Vollum Institute, Oregon Health and Science University, Portland, OR 97239, USA.
Department of Molecular and Medical Genetics, Oregon Health and Science University, Portland, OR 97239, USA.
Cell Rep. 2020 Jul 14;32(2):107878. doi: 10.1016/j.celrep.2020.107878.

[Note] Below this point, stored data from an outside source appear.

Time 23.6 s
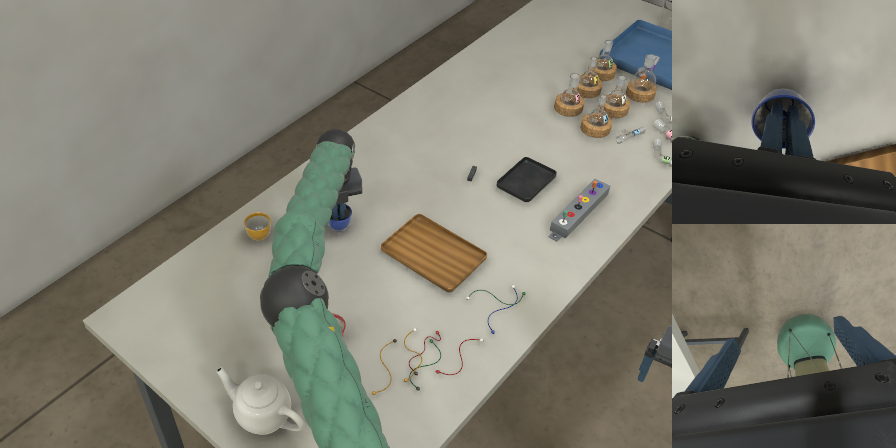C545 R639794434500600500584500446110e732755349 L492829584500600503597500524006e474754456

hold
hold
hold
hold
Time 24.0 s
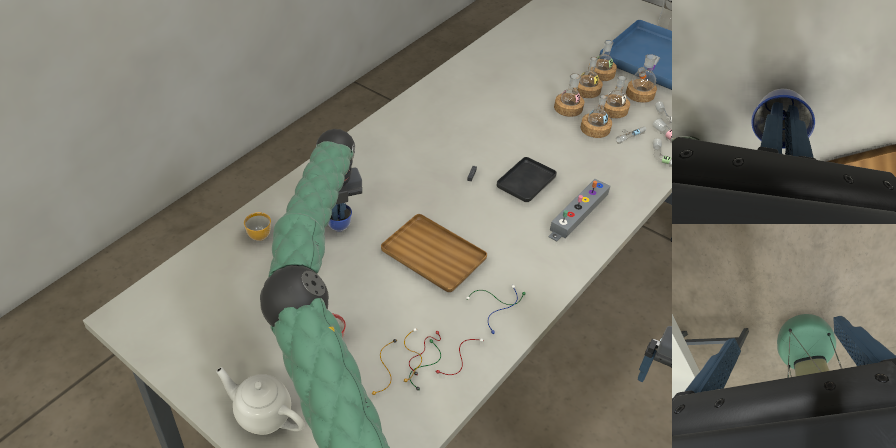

Programmable RNA editing is gaining momentum as an approach to repair mutations, but its efficiency in repairing endogenous mutant RNA in complex tissue is unknown. Here we apply this approach to the brain and successfully repair a guanosine-to-adenosine mutation in methyl CpG binding protein 2 RNA that causes the neurodevelopmental disease Rett syndrome. Repair is mediated by hippocampal injections of juvenile Mecp2 mice with an adeno-associated virus expressing the hyperactive catalytic domain of adenosine deaminase acting on RNA 2 and Mecp2 guide. After 1 month, 50% of Mecp2 RNA is recoded in three different hippocampal neuronal populations. MeCP2 protein localization to heterochromatin is restored in neurons to 50% of wild-type levels. Whole-transcriptome RNA analysis of one neuronal population indicates that the majority of off-target editing sites exhibit rates of 30% or less. This study demonstrates that programmable RNA editing can be utilized to repair mutations in mouse models of neurological disease.
RNA 编辑的可编程性作为一种修复突变的方法正在兴起,但它在修复复杂组织中内源性突变 RNA 的效率尚不清楚。在这里,我们将这种方法应用于大脑,并成功修复了导致神经发育疾病雷特综合征的甲基 CpG 结合蛋白 2 RNA 的鸟嘌呤到腺嘌呤突变。修复是通过向幼年 Mecp2 小鼠的海马内注射表达具有活性的腺嘌呤脱氨酶催化结构域的腺相关病毒 2 和 Mecp2 向导来介导的。1 个月后,在三个不同的海马神经元群体中,有 50%的 Mecp2 RNA 被重新编码。神经元中 MeCP2 蛋白定位到异染色质的水平恢复到野生型的 50%。对一个神经元群体的全转录组 RNA 分析表明,大多数脱靶编辑位点的编辑率在 30%或以下。这项研究表明,可编程 RNA 编辑可用于修复神经疾病小鼠模型中的突变。